Антон осторожно пустил взгляд вперед и немного вверх — перпендикулярно продольным клепаным строчкам. Взгляд притормозил, наехав на две пары высоких черных, с окованными железом носами ботинок. Ботинки, впрочем, вели себя вполне мирно. Крайний мерно постукивал по железному полу. Антон поднял взгляд выше. На откидной лавочке сидели два спецназовца с автоматами на коленях, смотрели на Антона с некоторым интересом, но без зла, как если бы он уже был трупом. Третий, как догадался Антон, переместился в кресло пилота.
— …твою мать! — выругался он. — У них рация зашкалена в третьем дециметре! Потому и не могли засечь. По их рации я не могу связаться с нашими!
— Свяжись по Колиной, — посоветовал постукивающий ботинком по железному полу спецназовец.
Антон затосковал. Он успел забыть про черного Колю в серебристом комбинезоне, оставшегося лежать во рву, как огромный разбитый градусник. Антону было известно, как наемники-спецназовцы мстят за своих: сдирают заживо кожу; прибивают гвоздями к деревянному полу; связывают, обливают бензином, поджигают, и человек превращается в живой, подпрыгивающий костер.
— Колина в ремонте, — буркнул третий. — Говорил ему, куда без рации? Полетел! На веселое, отвечает, дельце летим, ефрейтор!
Окованный нос уперся Антону в ребра:
— Где команда? Как ты попал в машину, урод?
Антон молчал. Ответить на эти вопросы было не так-то просто. Он не знал, что сказала по этому поводу Зола. Они ведь наверняка спросили. Не молча же любовались они все это время ее длинными ногами?
Железный нос вошел в ребра внезапно и без размаха. Послышался глухой внутренний хруст. Ребра вспыхнули, как облитые бензином дрова в печке, и одновременно по ним, как по проводам, пропустили ток. Антон заорал так, что завибрировали стены салона. Полыхнув, боль стихла, но Антон не умолкал, чувствуя, как освобождается от страха в нечеловеческом, диком крике.
— Заткнись! — Зажав уши руками, один из спецназовцев вскочил с намерением запечатать ему рот ботинком.

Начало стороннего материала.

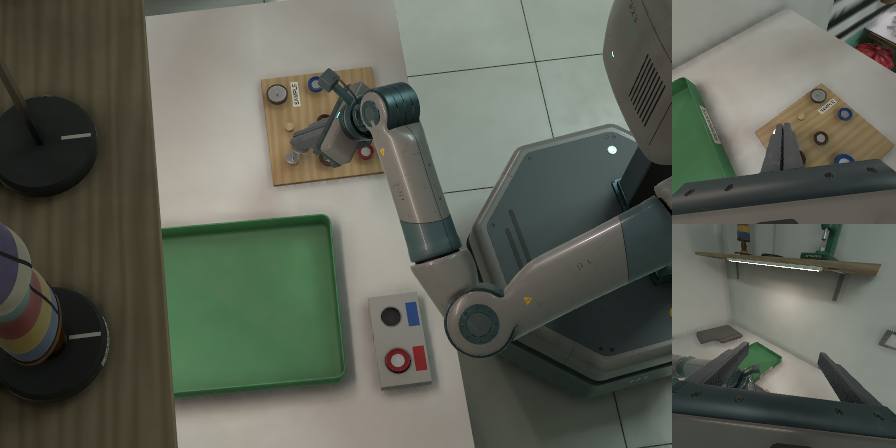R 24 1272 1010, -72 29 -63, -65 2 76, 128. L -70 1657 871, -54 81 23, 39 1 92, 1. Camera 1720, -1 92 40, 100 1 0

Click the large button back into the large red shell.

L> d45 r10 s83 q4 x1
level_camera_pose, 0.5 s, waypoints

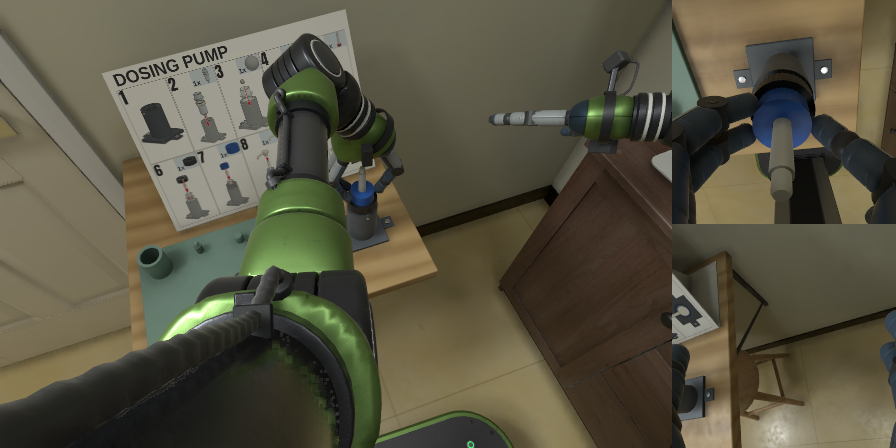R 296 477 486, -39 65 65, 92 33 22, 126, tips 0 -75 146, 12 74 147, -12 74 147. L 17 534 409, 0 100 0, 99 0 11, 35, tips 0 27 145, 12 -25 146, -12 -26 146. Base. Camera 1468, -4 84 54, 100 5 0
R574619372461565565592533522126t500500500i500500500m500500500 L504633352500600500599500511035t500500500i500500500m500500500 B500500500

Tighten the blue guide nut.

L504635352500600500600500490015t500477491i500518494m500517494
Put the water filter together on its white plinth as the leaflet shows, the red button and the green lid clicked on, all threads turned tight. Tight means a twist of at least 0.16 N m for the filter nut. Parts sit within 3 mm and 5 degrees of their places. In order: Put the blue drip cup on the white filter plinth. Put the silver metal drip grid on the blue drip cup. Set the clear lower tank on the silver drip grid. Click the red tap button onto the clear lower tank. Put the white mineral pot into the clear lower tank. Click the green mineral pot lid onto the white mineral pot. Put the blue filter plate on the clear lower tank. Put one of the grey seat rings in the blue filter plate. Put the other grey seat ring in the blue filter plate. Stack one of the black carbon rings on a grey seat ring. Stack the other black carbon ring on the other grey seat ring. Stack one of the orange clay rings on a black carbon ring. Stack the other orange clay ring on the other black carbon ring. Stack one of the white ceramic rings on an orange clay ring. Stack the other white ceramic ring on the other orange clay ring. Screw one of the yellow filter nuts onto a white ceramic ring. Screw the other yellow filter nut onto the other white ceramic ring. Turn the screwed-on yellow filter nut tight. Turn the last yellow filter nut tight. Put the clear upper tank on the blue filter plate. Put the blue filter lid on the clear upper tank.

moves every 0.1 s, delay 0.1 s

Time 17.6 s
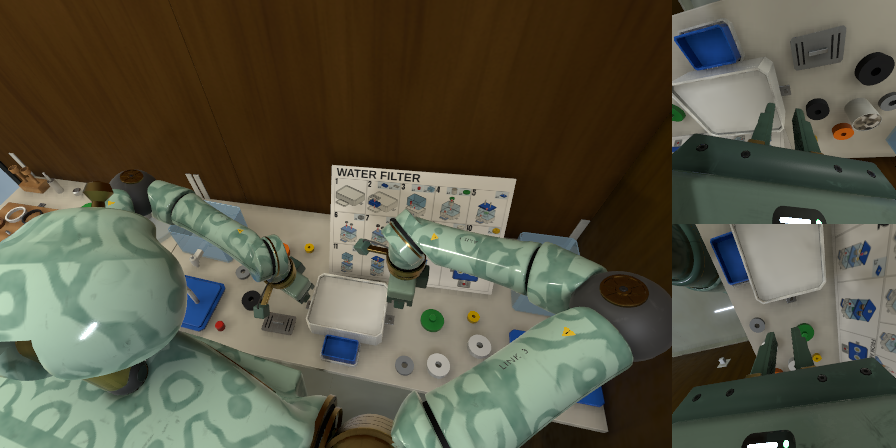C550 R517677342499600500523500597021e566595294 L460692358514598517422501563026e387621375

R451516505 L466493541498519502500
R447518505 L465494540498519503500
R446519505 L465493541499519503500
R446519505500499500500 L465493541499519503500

— Сядь! — крикнул ефрейтор. — Разве ты не видишь, он хочет, чтобы мы его прикончили!
Спецназовец нехотя вернул непривыкший к таким возвращениям ботинок на железный пол под лавочку.
— Воздействие жертвы на психику палача, — заметил второй. — Старо как мир. Каждый раз, когда ты вознамеришься врезать ему по харе, у тебя в башке будет звенеть от его крика. Он хочет закрепить это в твоем сознании на уровне временного рефлекса.
— Пусть хочет, — усмехнулся первый, вытащил из кармана куртки изрядно траченное кольцо липкой ленты. — Но я откреплю! Залеплю ему пасть!
— Дилемма Ван-Винкля, — сказал второй. — Азы технологии допроса. Ты хочешь насладиться его страданиями или услышать содержательные ответы на свои вопросы?